The government is putting in place measures to attract investment and boost exports by ensuring that the country becomes a low-cost producer of goods compared to its regional counterparts.
Treasury’s economic interventions including macro-economic and fiscal consolidation have resulted in significant milestones being registered during the course of the year.
The Ministry of Finance and Economic Development will build on the gains by tailor-making the forthcoming 2020 budget to be presented next week as a foundation for the economy to become highly competitive.
Chief Executive Officer of the CEO Africa Round table, Mr. Kipson Gundani, described the move as a step in the right direction.
“The fact is Zimbabwe became a very expensive destination for investment due to high costs of production such as water, electricity and other variables.

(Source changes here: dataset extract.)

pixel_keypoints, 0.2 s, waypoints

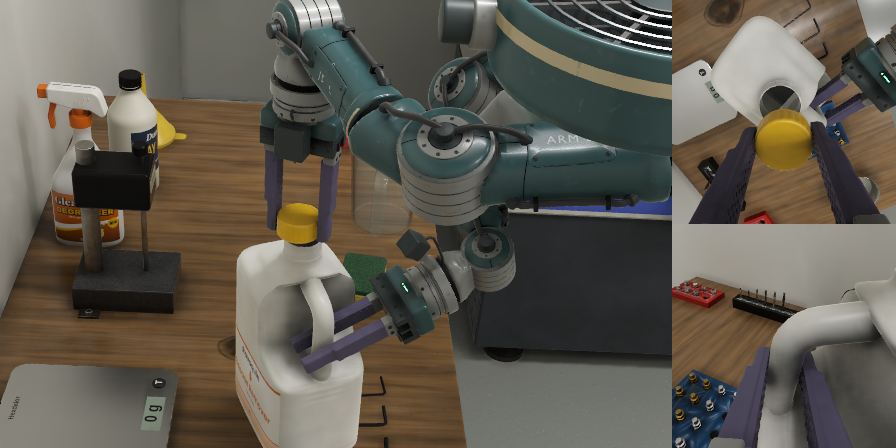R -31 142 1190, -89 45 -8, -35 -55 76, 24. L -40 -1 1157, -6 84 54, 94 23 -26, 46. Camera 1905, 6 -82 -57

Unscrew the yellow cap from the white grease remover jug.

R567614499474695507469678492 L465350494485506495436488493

These are what investors look at before coming to invest so I think treasury appreciates these issues if the budget will deal with the cost of doing business,” he said.
Director at the Labour and Economic Development Research Institute of Zimbabwe, Dr. Prosper Chitambara, spoke on the increased need to improve the country’s competitiveness rankings.

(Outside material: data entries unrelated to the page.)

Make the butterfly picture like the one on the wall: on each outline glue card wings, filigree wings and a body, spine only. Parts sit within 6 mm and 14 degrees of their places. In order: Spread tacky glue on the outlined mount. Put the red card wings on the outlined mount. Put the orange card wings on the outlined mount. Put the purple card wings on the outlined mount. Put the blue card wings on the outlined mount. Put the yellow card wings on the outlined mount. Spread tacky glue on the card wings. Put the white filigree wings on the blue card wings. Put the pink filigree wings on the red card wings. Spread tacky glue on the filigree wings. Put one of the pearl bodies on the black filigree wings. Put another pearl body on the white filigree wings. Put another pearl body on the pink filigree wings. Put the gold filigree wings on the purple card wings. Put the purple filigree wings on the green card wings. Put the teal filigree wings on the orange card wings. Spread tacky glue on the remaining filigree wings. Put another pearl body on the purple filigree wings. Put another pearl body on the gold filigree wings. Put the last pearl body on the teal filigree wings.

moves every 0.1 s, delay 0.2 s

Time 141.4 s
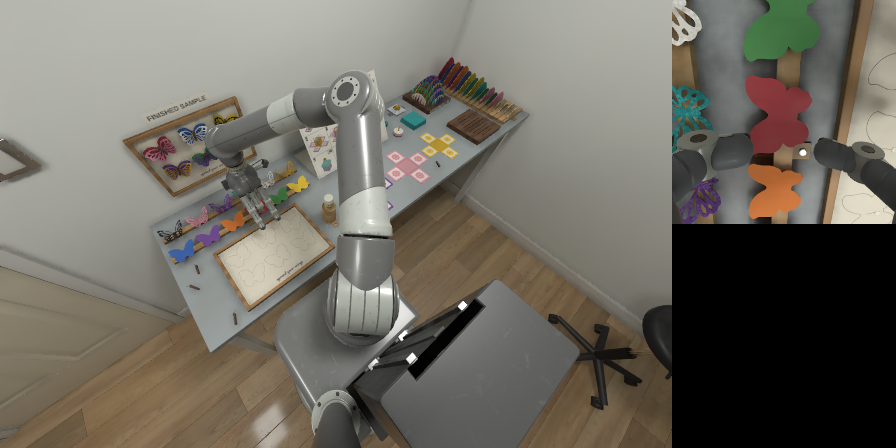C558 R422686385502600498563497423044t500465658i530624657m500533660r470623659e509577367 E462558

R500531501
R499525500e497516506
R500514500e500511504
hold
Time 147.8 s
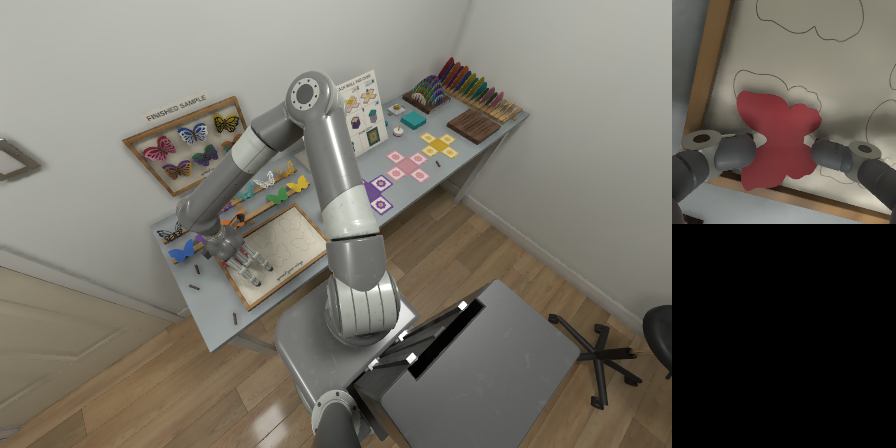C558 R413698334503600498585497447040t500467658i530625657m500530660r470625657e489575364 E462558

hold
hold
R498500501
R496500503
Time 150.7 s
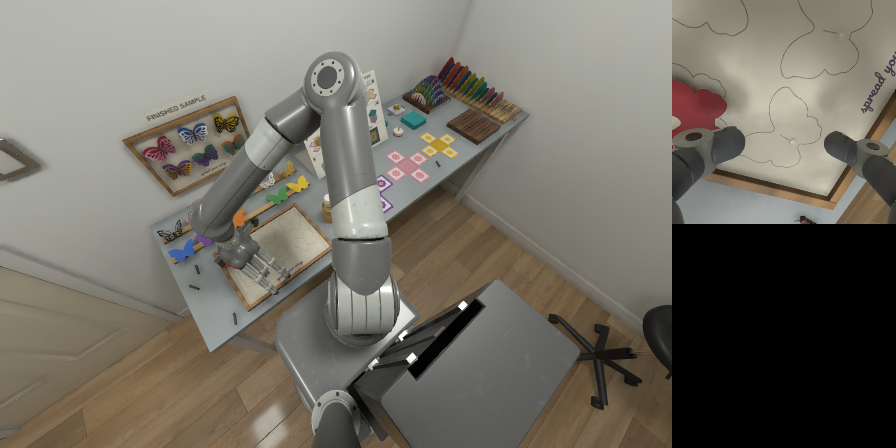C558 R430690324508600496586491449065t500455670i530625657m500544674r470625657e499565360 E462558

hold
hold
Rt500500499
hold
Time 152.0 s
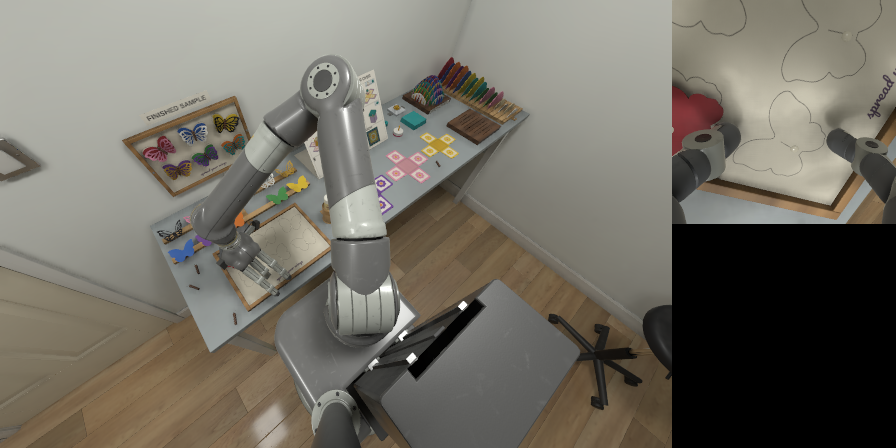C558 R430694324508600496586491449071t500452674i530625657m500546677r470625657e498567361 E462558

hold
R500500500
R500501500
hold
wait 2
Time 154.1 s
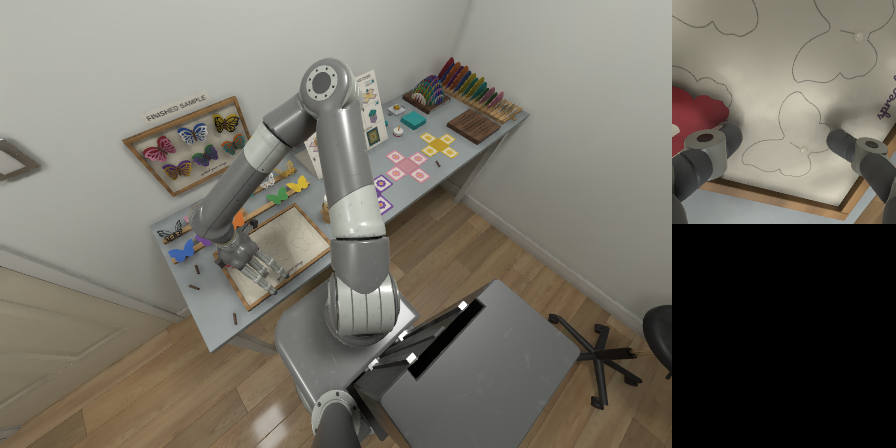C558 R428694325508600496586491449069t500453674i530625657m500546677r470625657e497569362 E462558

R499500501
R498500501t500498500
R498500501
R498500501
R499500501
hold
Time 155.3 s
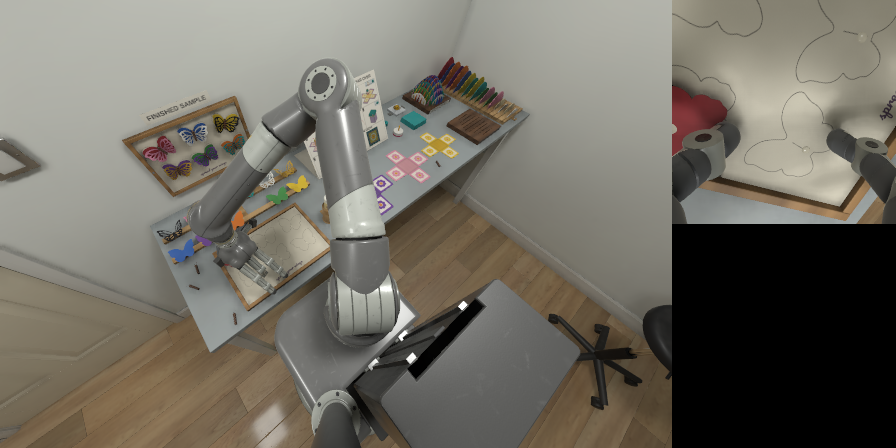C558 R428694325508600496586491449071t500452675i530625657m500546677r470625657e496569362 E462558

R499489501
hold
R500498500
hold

“ Zimbabwe lost its competitive edge over the years as cost variables went up, hence the need to ensure that we improve the easiness and cost of producing goods and setting up businesses. If treasury’s budget in November for 2020 focuses on that I think it is the right thing to do,” said Dr. Chitambara.
This comes at a time when Zimbabwe’s exports are now cheaper compared to the region while labour costs have drastically gone down after the introduction of the local currency.
Nonetheless, cost factors such as water, electricity, tax compliance and regulatory bottlenecks remain a key challenge in attaining maximum competitive benefits.